Enquanto a maioria esmagadora da Câmara votou ao lado do povo brasileiro, 22 deputados ligados à extrema direita e setores conservadores decidiram votar contra mais descanso, dignidade e qualidade de vida para os trabalhadores. Conheça quem ficou contra a classe trabalhadora.
Pela Redação | A Voz do Povo em Tela
O Brasil viveu nesta quarta-feira, 27 de maio de 2026, uma noite histórica para a classe trabalhadora. A Câmara dos Deputados aprovou, em primeiro turno, a PEC que acaba com a escala 6×1 e reduz a jornada semanal de trabalho sem redução salarial.
A votação foi esmagadora: 472 deputados votaram a favor da proposta, enquanto apenas 22 parlamentares votaram contra o avanço dos direitos dos trabalhadores brasileiros.

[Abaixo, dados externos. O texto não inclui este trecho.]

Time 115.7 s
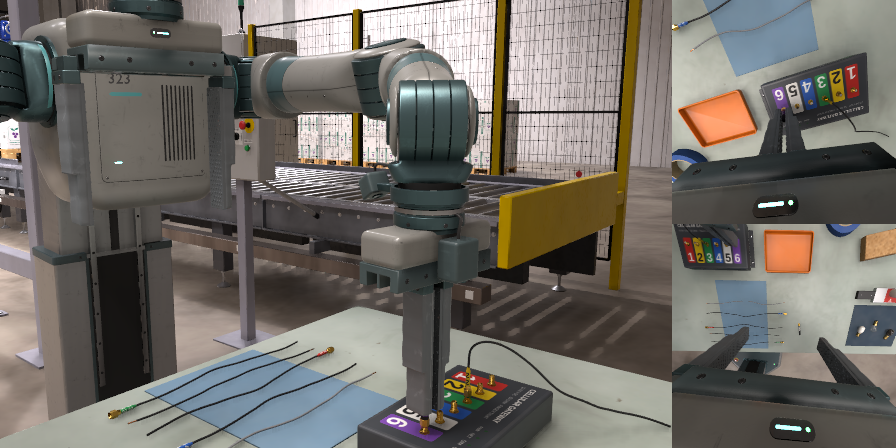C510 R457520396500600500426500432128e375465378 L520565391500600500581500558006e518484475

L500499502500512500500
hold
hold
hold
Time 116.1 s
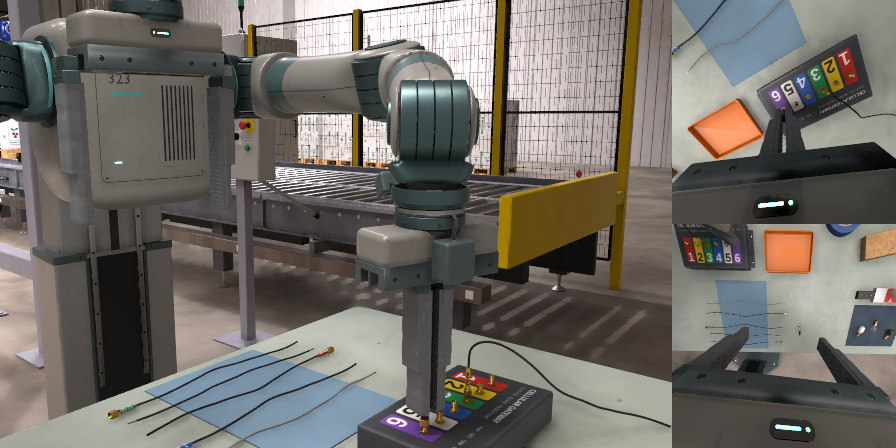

A PEC construída pela deputada Erika Hilton, pelo deputado Reginaldo Lopes e apoiada pelo governo do presidente Luiz Inácio Lula da Silva representa uma das maiores conquistas sociais dos últimos anos. A proposta nasce da luta popular, dos movimentos sindicais e da pressão da classe trabalhadora que há décadas sofre com jornadas exaustivas e pouco tempo para viver.
O texto prevê a redução gradual da jornada semanal para 40 horas e garante dois dias de descanso remunerado, colocando o Brasil em direção a um modelo mais humano de trabalho.
A aprovação da PEC também deixa claro quem esteve ao lado do trabalhador e quem preferiu defender os interesses dos setores mais conservadores do país.
Confira os 22 deputados que votaram contra o fim da escala 6×1:
– Adriana Ventura (NOVO-SP)
– Bibo Nunes (PL-RS)
– Carlos Chiodini (MDB-SC)
– Caroline de Toni (PL-SC)
– Daniel Freitas (PL-SC)
– Daniela Reinehr (PL-SC)
– Fabio Schiochet (União-SC)
– Fausto Pinato (União-SP)
– Gilson Marques (NOVO-SC)
– Julia Zanatta (PL-SC)
– Kim Kataguiri (Missão-SP)
– Lucas Redecker (PSD-RS)
– Marcel Van Hattem (NOVO-RS)
– Mauricio Marcon (PL-RS)
– Nicoletti (PL-RR)
– Paulo Marinho Jr (PL-MA)
– Pezenti (MDB-SC)
– Ricardo Guidi (PL-SC)
– Ricardo Salles (NOVO-SP)
– Rosangela Moro (União-SP)
– Sérgio Turra (PP-RS)
– Zé Trovão (PL-SC)
A lista mostra que boa parte dos parlamentares que vivem discursando sobre “família”, “Deus” e “patriotismo” escolheu votar contra uma proposta que garante mais tempo para pais e mães ficarem com seus filhos, descansarem e terem mais qualidade de vida.
Enquanto isso, Lula, o PT e parlamentares da esquerda assumiram a linha de frente da defesa da classe trabalhadora, mostrando mais uma vez que governar também é enfrentar privilégios e colocar o povo em primeiro lugar.
O fim da escala 6×1 não é apenas uma mudança trabalhista. É uma conquista civilizatória. É menos adoecimento mental, menos exaustão física e mais dignidade para quem constrói este país todos os dias com o próprio suor.
Agora, a proposta segue para o Senado Federal. E o povo brasileiro já sabe exatamente quem esteve ao lado do trabalhador — e quem votou contra o povo.